Forward-Looking Information
Information contained in this discussion, other than historical information, is considered “forward-looking statements” and is subject to various factors and uncertainties that may cause actual results to differ significantly from expectations. These factors and uncertainties include risks related to the
COVID-19
pandemic and its potential impact on AMETEK’s operations, supply chain, and demand across key end markets; general economic conditions affecting the industries the Company serves; changes in the competitive environment or the effects of competition in the Company’s markets; risks associated with international sales and operations; the Company’s ability to consummate and successfully integrate future acquisitions; the Company’s ability to successfully develop new products, open new facilities or transfer product lines; the price and availability of raw materials; compliance with government regulations, including environmental regulations; and the ability to maintain adequate liquidity and financing sources. A detailed discussion of these and other factors that may
affect the Company’s future results is contained in AMETEK’s filings with the U.S. Securities and Exchange Commission, including its most recent reports on Form
10-K,
10-Q
and
8-K.
AMETEK disclaims any intention or obligation to update or revise any forward-looking statements, unless required by the securities laws to do so.

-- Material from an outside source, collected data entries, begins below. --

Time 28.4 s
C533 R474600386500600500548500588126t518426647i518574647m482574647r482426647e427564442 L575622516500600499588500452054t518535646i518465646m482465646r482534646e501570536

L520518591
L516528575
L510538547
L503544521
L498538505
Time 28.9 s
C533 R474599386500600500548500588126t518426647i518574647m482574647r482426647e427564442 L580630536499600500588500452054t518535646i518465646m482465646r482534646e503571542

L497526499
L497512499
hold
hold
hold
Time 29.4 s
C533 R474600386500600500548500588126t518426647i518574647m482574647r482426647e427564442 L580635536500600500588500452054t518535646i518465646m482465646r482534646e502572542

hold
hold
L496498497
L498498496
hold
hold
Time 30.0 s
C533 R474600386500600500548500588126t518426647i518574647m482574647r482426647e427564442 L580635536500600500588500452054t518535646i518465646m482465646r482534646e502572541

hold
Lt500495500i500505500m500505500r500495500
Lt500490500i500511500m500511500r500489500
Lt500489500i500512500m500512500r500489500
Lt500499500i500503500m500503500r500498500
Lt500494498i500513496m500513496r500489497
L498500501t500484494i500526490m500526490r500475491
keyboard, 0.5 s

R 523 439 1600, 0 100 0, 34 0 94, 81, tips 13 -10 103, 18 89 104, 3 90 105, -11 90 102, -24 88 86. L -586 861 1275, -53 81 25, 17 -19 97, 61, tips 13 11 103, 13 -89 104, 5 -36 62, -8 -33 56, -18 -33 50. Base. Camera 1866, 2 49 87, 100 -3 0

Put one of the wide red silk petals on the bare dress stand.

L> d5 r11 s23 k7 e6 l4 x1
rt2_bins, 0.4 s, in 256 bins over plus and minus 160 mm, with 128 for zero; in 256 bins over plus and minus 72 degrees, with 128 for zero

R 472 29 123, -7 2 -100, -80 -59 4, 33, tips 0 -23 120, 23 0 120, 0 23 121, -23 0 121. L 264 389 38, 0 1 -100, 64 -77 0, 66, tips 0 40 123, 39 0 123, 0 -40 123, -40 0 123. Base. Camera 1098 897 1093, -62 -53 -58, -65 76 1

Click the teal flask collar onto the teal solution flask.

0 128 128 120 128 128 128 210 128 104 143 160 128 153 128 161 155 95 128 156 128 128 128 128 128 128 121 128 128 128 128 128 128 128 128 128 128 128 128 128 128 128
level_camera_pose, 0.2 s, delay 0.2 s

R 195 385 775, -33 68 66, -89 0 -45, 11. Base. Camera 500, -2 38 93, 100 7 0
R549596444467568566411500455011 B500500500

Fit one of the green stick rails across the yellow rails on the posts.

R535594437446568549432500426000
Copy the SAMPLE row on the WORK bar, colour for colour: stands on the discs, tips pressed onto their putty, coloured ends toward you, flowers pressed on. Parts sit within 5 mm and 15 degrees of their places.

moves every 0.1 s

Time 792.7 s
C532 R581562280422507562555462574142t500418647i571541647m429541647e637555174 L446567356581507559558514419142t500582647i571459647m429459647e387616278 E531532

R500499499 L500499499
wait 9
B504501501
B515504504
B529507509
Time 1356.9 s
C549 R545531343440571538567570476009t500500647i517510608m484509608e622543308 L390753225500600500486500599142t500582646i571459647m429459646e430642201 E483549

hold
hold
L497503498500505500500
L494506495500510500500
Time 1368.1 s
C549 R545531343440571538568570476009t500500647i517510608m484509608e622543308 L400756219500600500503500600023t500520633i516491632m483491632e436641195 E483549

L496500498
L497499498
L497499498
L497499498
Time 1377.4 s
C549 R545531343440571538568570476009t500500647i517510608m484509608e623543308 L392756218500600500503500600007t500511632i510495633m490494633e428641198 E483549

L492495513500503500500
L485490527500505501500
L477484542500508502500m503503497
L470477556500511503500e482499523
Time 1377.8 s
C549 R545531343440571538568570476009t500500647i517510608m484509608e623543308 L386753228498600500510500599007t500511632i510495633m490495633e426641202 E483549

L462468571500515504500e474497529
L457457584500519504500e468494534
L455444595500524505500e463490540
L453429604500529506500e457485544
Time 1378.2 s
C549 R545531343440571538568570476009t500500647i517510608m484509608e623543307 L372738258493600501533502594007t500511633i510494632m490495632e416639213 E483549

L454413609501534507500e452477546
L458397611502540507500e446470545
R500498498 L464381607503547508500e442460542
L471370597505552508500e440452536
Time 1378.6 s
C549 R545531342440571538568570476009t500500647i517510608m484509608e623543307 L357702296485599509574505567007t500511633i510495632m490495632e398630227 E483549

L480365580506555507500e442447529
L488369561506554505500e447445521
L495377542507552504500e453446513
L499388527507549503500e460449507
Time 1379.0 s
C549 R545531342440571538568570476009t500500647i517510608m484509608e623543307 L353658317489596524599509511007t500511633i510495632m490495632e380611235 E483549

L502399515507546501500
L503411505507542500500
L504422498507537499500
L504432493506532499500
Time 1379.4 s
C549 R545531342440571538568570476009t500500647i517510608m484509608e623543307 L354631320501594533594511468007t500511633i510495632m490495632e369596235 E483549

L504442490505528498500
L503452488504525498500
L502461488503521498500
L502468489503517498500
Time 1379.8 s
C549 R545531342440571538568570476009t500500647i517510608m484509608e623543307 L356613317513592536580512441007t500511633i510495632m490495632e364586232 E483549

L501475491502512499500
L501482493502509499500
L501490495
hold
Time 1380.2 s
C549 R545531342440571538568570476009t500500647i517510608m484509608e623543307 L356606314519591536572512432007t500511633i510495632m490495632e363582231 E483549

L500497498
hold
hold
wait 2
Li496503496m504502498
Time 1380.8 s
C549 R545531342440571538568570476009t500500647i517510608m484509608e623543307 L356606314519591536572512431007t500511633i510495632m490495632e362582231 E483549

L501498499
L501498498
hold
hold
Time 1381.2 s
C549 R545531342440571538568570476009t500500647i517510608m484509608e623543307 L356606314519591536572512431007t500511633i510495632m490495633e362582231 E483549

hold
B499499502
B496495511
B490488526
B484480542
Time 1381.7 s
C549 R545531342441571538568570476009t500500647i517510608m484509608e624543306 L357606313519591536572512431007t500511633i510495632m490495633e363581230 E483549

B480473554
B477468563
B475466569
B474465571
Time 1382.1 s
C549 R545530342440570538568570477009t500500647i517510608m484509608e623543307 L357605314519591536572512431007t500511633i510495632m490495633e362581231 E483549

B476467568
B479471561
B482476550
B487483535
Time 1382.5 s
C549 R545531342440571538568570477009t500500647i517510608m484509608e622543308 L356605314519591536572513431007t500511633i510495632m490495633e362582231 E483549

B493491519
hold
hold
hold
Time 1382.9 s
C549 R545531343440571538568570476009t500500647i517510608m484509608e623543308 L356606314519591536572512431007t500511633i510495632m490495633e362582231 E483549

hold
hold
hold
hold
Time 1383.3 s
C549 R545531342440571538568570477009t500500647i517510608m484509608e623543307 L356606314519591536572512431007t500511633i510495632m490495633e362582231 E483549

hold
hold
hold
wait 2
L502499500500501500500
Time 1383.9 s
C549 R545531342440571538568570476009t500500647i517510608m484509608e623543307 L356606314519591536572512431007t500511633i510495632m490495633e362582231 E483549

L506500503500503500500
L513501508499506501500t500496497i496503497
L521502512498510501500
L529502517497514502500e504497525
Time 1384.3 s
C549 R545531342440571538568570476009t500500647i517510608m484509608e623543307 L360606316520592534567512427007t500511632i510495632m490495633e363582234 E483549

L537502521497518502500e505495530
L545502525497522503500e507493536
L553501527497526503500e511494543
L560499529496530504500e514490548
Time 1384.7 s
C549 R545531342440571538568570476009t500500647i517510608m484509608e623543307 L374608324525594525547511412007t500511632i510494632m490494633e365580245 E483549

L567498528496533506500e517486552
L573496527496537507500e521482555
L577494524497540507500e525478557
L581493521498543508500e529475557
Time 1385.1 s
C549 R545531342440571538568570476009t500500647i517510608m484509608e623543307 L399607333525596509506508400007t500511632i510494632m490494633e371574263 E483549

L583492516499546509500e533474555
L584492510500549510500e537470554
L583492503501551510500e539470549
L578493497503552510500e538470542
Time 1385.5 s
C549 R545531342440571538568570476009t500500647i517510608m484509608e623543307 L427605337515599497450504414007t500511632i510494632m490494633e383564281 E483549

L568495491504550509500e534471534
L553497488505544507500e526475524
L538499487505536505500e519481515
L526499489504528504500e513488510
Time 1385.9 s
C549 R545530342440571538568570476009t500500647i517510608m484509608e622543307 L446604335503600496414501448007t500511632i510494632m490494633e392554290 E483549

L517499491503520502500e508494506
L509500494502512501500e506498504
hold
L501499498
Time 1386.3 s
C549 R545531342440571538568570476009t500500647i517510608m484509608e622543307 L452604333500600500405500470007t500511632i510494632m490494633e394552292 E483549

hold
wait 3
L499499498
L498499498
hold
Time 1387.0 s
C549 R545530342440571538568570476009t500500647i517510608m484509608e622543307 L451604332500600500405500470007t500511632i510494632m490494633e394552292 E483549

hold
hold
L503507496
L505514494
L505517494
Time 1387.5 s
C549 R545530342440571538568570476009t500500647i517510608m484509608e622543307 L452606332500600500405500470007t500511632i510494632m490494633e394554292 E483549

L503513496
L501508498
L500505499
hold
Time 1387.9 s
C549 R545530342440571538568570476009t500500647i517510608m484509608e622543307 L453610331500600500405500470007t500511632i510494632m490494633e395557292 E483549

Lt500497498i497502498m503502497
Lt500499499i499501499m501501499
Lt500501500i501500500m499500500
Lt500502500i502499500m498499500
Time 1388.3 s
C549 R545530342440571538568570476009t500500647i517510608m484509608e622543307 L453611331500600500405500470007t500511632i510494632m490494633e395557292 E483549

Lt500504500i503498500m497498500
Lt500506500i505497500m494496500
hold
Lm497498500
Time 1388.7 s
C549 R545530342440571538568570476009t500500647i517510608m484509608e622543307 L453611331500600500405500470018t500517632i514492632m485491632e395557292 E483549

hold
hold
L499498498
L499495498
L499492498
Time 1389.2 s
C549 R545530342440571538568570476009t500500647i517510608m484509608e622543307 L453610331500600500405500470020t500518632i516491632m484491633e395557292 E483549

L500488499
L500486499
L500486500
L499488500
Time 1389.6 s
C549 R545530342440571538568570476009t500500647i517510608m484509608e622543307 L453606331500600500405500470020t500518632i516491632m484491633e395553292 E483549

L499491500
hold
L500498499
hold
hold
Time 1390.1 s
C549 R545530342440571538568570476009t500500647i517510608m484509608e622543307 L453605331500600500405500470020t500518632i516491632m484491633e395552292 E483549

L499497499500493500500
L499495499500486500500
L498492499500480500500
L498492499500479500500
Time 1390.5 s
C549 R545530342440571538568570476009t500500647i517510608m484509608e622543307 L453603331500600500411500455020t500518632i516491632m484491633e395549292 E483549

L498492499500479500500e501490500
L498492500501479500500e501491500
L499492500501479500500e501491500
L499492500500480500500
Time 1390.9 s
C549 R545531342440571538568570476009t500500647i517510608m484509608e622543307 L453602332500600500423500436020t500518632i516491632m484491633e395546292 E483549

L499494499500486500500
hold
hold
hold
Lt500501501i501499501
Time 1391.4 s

Item 4. Controls and Procedures
The Company maintains a system of disclosure controls and procedures that is designed to provide reasonable assurance that information, which is required to be disclosed, is accumulated and communicated to management in a timely manner. Under the supervision and with the participation of our management, including the Company’s principal executive officer and principal financial officer, we have evaluated the effectiveness of our system of disclosure controls and procedures as required by Exchange Act Rule
13a-15(b)
as of March 31, 2020. Based on that evaluation, the Company’s principal executive officer and principal financial officer concluded that the Company’s disclosure controls and procedures are effective at the reasonable assurance level.
Such evaluation did not identify any change in the Company’s internal control over financial reporting during the quarter ended March 31, 2020 that has materially affected, or is reasonably likely to materially affect, the Company’s internal control over financial reporting.